Le travail de coordination se situe au sein de ce domaine de pensée et de vie, même s’il se caractérise par un désir différent : il s’agit de chercher et d’approfondir la liberté évangélique et sa vérité accueillante à travers la Tradition et les traditions chrétiennes, sans les fuir. C’est donc un travail qui se confronte constamment avec les médiations et les narrations de l’histoire ecclésiale qui, certainement blessée dans son attention aux femmes, reste un tissu théologiquement incontournable et encore chargé de promesses.

Quelle Eglise veulent les femmes

Les théologies féministes parlent dans l’Eglise et à l’Eglise. Enracinées dans la promesse de la liberté évangélique, elles mesurent et affrontent l’écart entre la proximité pratiquée par Jésus Christ et l’injustice de liens alourdis par le pouvoir, dont les femmes ont malheureusement une expérience particulière. Au nom de leur baptême, les femmes imaginent et tentent d’engendrer une Eglise qui ne se cache pas dans un langage neutre et faussement universel, qui ne décrit pas Dieu de façon patriarcale, qui ne sacralise pas le masculin au détriment du féminin ; une Eglise qui a le courage d’écouter et de porter à la lumière les histoires plus dures comme celles qui parlent d’abus et de violences, qui se nourrit d’une tradition vivante, qui partage les décisions, qui supporte et soutient la parrhésie de ses membres, qui n’a pas peur d’ouvrir des conflits dans la tentative d’une paix plus profonde, qui n’utilise pas de catégories romantiques pour couvrir le cléricalisme ; une Eglise qui ose tenter des voies nouvelles, qui ne craint pas de perdre le pouvoir, qui ne s’embrouille pas dans des obsessions et de mauvaises formes de communication, qui soit instruite par les bonnes pratiques et qui redécouvre la force également politique du message évangélique.

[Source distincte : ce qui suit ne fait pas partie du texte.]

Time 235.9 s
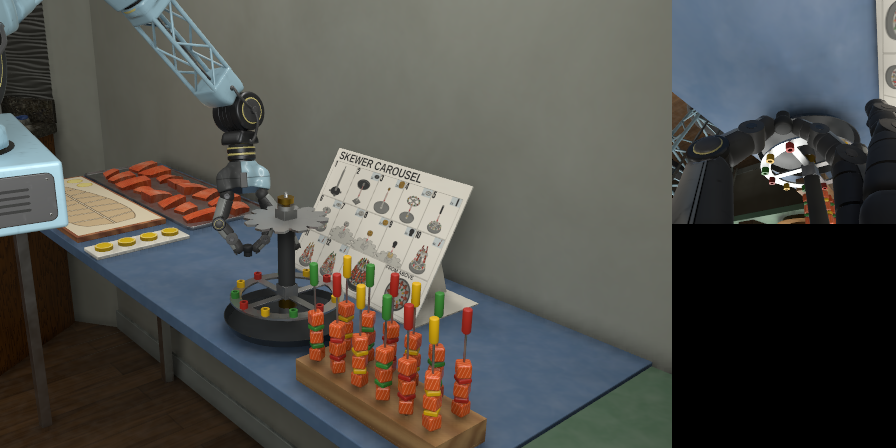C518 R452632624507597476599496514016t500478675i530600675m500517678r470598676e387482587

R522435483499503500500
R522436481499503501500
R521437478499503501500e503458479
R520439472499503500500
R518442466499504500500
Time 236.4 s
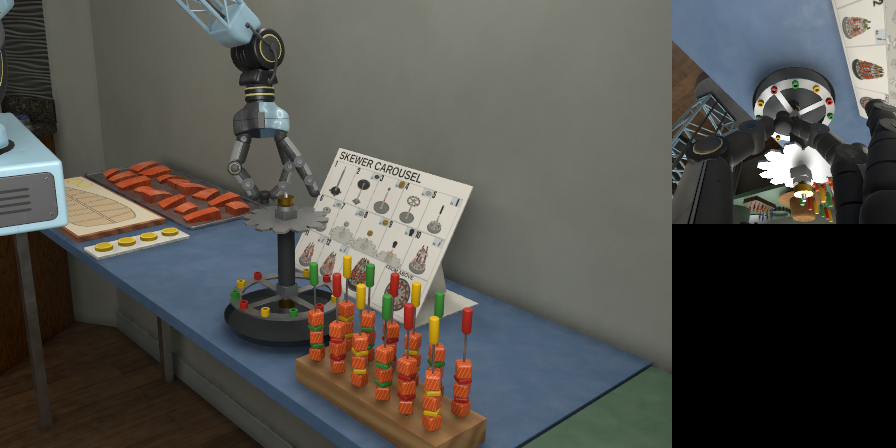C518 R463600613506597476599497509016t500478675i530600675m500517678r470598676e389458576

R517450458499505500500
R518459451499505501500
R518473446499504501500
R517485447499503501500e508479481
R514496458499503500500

Ce rêve exige nécessairement un travail théologique sur le pouvoir et sur la forme de la ministérialité. En mai, le CTI a organisé un séminaire sur l’autorité des théologies des femmes, qui donne lieu à des positions, des pensées, des transformations, notamment pratiques. L’événement se situe en amont des débats spécifiques sur les rôles, le leadership, sur l’ordination, sans exclure aucune de ces questions. Je suis toutefois convaincue qu’il est bon de décliner tout cela autour de la devise : plus d’autorité et moins de pouvoir.

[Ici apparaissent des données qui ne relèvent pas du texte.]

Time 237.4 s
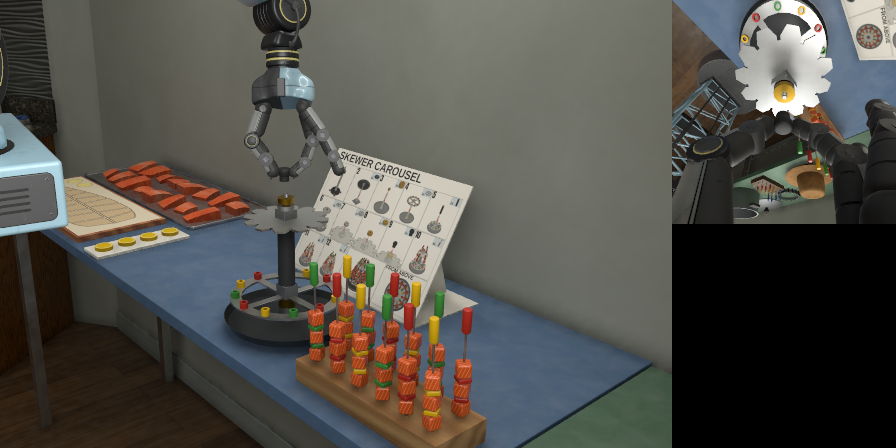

C’est à travers cela, je crois, que peut et doit passer une réforme de l’Eglise.

Lucia Vantini


Lucia Vantini
dit avoir deux âmes fondues en une seule : celle philosophique et celle théologique, sans solution de continuité. Véronaise, née en 1972, mariée, trois enfants, elle enseigne à Vérone la théologie fondamentale et l’Anthropologie à l’institut supérieur de sciences religieuses San Pietro Martire, d’Anthropologie philosophique et anthropologie théologique au Studium de théologie San Zeno, d’histoire de la philosophie contemporaine à l’université publique, et elle est professeure à l’institut pontifical de théologie Jean-Paul II à Rome. Depuis juin 2021, elle est la troisième présidente, après Marinella Perroni et Cristina Simonelli, de la Coordination des théologiennes italiennes (CTI), créée à Rome en 2003 pour soutenir les femmes engagées dans la recherche théologique et promouvoir les études de genre en théologie. Aujourd’hui, le CTI compte plus de 160 membres hommes et femmes, publie trois collections de livres (« Sui generis », avec les éditions Effatà, « Teologhe e teologie » avec Nerbini, « Exousia » avec San Paolo) et un blog (« Le Royaume des femmes », en collaboration avec la revue « Il Regno »), et est un membre actif des associations théologiques italiennes, le CATI. Le prochain séminaire national CTI se déroulera à Rome le 7 mai 2022 et aura pour thème l’autorité de la théologie des femmes, qui en Italie ont été admises à fréquenter les facultés de théologie en 1965 mais qui depuis, assurent une présence croissante et une voix plurielle et attentive. Nous lui avons demandé une réflexion sur le fait d’être catholique et sur ce qu’a représenté et représente la poussée féministe dans l’Eglise.